From 78e2ae65ad8f263d6dac7cb5d75c5afc558ab37f Mon Sep 17 00:00:00 2001
From: Victor Kuznetsov <kuznetsov.va@gmail.com>
Date: Mon, 22 Jun 2026 09:41:23 -0700
Subject: [PATCH] docs: neutralize local-pull path reference in doubao research
 note

Replace the `data/spaces/originals/` path with a generic "local corpus of
pristine originals" so the committed public doc carries no reference to the
local working-data pull (the data itself is gitignored). The analysis scripts'
default paths are left untouched (operational tooling, no content/provenance).

Co-Authored-By: Claude Opus 4.8 <noreply@anthropic.com>
---
 docs/research-doubao-distillation.md | 2 +-
 1 file changed, 1 insertion(+), 1 deletion(-)

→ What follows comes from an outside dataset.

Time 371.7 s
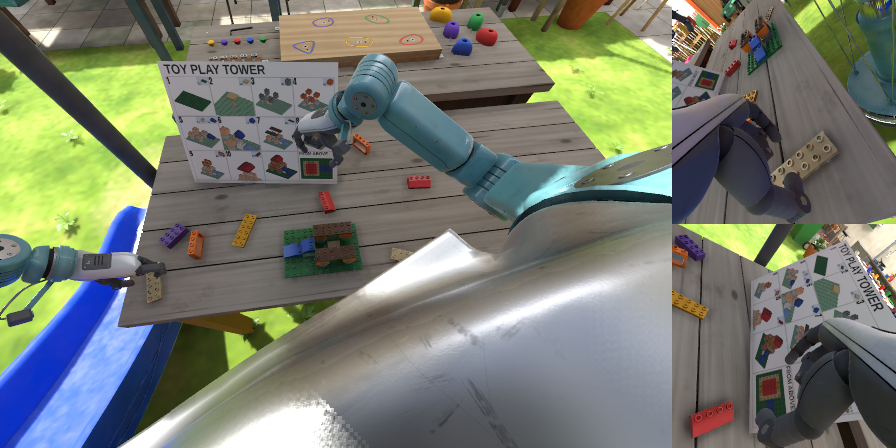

diff --git a/docs/research-doubao-distillation.md b/docs/research-doubao-distillation.md
index 925072b..1932a63 100644
--- a/docs/research-doubao-distillation.md
+++ b/docs/research-doubao-distillation.md
@@ -10,7 +10,7 @@
 
 **Conclusion (historical): pure reverse-alpha distilled from content images does NOT work, and the blocker is the WRONG kind of data, not too little of it.**
 
-The earlier framing ("need ~5-8 PRISTINE same-resolution originals") is obsolete -- `data/spaces/originals/` holds plenty. Curate them with `DoubaoEngine.detect` + an NCC filter against a clean glyph template, keeping only marks at offset ≈ (0,0): that yields e.g. **15 pixel-aligned 2048² marks** (sub-pixel drift, not the ±50 px the old lossy/mixed-res scrapes had), plus 1086x1448 / 1792x2400 clusters. With those, LaMa-clean `O` + weighted-LS (and per-pixel I-on-O regression) for `α` (+ logo colour) was tried end-to-end and **still leaves a persistent ghost outline.**
+The earlier framing ("need ~5-8 PRISTINE same-resolution originals") is obsolete -- a local corpus of pristine originals holds plenty. Curate them with `DoubaoEngine.detect` + an NCC filter against a clean glyph template, keeping only marks at offset ≈ (0,0): that yields e.g. **15 pixel-aligned 2048² marks** (sub-pixel drift, not the ±50 px the old lossy/mixed-res scrapes had), plus 1086x1448 / 1792x2400 clusters. With those, LaMa-clean `O` + weighted-LS (and per-pixel I-on-O regression) for `α` (+ logo colour) was tried end-to-end and **still leaves a persistent ghost outline.**
 
 Diagnosed why, empirically (cached stacks, `/tmp/doubao_distill`): (1) the mark is a clean white overlay with **no dark halo** -- over glyph pixels ~54% are brighter than the clean bg, only ~4% darker -- so the white-logo model `I=(1-α)O+α·255` is correct; (2) but content backgrounds are almost never dark *under* the mark (median darkest available bg over glyph pixels = **58/255**; only ~13% of mark pixels are ever observed on a bg < 40), so on bright backgrounds the equation is ill-conditioned and `α` is unidentifiable; (3) LaMa's `O` is a plausible **hallucination**, not the true pre-mark background, which compounds the error, and per-pixel regression on ~15 obs overfits into colour noise.